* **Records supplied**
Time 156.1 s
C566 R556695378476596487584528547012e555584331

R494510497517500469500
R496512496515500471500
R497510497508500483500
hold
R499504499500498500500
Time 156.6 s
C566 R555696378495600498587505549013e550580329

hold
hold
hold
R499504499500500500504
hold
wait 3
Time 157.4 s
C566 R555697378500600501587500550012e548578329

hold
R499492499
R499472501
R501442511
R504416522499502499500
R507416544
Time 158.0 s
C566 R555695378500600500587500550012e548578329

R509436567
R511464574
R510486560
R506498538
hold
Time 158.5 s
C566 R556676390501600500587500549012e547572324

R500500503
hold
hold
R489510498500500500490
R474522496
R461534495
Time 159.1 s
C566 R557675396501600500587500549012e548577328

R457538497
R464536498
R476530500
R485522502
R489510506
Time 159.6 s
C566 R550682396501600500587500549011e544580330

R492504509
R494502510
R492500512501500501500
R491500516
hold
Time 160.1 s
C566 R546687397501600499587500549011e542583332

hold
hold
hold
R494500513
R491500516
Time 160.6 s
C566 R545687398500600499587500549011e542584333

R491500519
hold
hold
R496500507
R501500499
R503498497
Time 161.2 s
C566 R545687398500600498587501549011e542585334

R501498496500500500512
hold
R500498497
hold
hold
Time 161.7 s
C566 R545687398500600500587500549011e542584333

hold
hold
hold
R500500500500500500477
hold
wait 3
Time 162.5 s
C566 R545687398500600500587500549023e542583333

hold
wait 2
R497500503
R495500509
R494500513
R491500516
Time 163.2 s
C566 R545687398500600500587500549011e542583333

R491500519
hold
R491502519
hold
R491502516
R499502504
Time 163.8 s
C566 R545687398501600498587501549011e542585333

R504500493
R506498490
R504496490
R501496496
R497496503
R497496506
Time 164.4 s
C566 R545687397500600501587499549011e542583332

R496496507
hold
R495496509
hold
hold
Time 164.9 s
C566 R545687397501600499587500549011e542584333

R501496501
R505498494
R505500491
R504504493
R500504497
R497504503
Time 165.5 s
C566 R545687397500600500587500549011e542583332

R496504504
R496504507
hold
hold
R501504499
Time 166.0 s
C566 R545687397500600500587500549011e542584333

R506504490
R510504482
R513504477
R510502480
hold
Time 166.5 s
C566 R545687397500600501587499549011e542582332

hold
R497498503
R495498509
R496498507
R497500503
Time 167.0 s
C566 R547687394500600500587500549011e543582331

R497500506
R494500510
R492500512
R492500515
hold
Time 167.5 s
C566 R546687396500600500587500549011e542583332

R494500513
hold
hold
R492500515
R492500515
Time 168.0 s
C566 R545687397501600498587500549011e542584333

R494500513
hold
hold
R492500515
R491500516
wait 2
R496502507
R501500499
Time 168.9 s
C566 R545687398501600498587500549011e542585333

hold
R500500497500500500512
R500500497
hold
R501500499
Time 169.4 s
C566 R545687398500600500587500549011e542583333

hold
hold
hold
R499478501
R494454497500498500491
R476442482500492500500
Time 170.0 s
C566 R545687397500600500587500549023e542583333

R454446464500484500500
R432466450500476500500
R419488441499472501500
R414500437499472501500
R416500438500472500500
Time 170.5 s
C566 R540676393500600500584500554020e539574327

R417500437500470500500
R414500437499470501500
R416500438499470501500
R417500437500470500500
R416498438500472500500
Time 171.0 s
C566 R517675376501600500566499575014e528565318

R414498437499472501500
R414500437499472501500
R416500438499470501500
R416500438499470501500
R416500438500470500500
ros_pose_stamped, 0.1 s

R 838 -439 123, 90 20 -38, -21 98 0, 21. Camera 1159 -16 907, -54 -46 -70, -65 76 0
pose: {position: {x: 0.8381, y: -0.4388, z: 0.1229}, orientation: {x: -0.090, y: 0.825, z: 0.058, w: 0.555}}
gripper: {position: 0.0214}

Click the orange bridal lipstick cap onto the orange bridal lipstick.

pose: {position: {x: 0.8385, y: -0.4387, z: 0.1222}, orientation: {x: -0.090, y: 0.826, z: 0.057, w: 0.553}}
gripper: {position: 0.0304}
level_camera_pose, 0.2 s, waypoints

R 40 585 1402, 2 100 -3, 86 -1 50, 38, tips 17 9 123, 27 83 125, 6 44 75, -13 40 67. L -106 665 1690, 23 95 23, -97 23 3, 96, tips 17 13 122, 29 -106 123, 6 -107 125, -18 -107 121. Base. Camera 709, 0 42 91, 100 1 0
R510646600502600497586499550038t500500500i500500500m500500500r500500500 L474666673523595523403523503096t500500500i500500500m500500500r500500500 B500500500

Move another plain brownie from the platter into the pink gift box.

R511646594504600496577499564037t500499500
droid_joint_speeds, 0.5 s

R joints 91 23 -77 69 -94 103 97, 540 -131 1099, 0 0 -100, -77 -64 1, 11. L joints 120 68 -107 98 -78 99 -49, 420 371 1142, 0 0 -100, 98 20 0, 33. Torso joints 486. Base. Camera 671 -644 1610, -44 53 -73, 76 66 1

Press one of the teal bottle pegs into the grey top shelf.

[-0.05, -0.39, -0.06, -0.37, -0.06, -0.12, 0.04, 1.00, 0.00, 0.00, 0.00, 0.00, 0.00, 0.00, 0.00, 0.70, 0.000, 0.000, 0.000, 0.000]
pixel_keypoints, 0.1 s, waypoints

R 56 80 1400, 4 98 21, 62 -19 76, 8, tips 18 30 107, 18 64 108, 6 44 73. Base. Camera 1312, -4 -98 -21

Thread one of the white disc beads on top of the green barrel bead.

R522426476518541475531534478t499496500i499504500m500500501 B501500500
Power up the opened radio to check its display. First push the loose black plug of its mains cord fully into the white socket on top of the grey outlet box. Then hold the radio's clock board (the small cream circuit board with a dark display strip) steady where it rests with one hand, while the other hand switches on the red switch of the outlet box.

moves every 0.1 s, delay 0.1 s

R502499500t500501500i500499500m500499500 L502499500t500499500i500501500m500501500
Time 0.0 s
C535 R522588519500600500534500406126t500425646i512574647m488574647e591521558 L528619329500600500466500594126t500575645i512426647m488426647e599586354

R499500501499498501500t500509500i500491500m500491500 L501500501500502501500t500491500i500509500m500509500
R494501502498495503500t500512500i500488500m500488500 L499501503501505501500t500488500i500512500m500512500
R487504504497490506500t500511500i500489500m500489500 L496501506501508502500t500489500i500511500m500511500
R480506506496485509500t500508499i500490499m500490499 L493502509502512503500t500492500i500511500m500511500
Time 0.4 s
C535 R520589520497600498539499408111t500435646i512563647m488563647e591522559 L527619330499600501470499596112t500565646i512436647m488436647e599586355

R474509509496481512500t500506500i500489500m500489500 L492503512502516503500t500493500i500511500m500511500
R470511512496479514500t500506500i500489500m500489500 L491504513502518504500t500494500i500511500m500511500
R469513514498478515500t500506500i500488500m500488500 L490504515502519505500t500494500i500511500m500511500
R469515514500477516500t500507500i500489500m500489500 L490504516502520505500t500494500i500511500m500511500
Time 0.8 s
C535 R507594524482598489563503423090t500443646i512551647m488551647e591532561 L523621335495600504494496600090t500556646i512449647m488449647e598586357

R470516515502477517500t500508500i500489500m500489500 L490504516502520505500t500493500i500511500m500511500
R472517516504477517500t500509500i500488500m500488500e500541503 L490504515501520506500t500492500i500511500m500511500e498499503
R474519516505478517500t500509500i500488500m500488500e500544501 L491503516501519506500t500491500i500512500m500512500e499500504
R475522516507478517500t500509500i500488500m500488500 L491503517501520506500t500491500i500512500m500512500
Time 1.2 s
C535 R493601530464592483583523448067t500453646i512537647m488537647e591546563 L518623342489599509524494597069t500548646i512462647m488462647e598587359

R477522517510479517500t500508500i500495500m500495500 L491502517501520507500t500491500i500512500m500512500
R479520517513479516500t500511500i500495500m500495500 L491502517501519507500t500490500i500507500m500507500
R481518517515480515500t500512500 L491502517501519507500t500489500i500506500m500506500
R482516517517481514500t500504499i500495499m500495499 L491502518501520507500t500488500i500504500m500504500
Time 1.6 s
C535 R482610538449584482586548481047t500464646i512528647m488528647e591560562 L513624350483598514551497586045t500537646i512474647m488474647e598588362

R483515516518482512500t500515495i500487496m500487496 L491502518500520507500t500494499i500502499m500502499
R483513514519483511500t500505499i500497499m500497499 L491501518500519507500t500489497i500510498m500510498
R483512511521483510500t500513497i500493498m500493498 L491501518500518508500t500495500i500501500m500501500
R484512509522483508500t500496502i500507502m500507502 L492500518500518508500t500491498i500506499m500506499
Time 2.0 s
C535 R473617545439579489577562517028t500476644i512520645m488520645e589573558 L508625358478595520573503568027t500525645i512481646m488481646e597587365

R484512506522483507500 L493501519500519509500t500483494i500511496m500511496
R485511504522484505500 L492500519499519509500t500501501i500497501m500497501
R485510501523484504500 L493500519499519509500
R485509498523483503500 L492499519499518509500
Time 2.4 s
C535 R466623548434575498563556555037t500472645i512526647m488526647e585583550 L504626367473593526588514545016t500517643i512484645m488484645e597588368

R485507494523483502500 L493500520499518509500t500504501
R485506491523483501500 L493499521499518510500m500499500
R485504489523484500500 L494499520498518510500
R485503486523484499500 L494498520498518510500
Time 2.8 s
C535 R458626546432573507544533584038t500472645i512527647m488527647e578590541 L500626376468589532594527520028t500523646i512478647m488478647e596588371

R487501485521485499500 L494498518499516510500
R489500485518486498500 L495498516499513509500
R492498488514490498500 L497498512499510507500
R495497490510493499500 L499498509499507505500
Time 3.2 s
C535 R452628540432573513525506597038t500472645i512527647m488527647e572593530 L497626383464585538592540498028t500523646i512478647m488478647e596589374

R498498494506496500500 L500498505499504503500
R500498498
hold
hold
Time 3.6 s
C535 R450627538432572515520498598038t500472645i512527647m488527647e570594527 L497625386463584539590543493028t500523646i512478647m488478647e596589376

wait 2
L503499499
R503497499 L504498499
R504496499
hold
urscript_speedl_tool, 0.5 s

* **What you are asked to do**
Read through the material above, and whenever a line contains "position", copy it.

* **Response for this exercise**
pose: {position: {x: 0.8381, y: -0.4388, z: 0.1229}, orientation: {x: -0.090, y: 0.825, z: 0.058, w: 0.555}}
gripper: {position: 0.0214}
pose: {position: {x: 0.8385, y: -0.4387, z: 0.1222}, orientation: {x: -0.090, y: 0.826, z: 0.057, w: 0.553}}
gripper: {position: 0.0304}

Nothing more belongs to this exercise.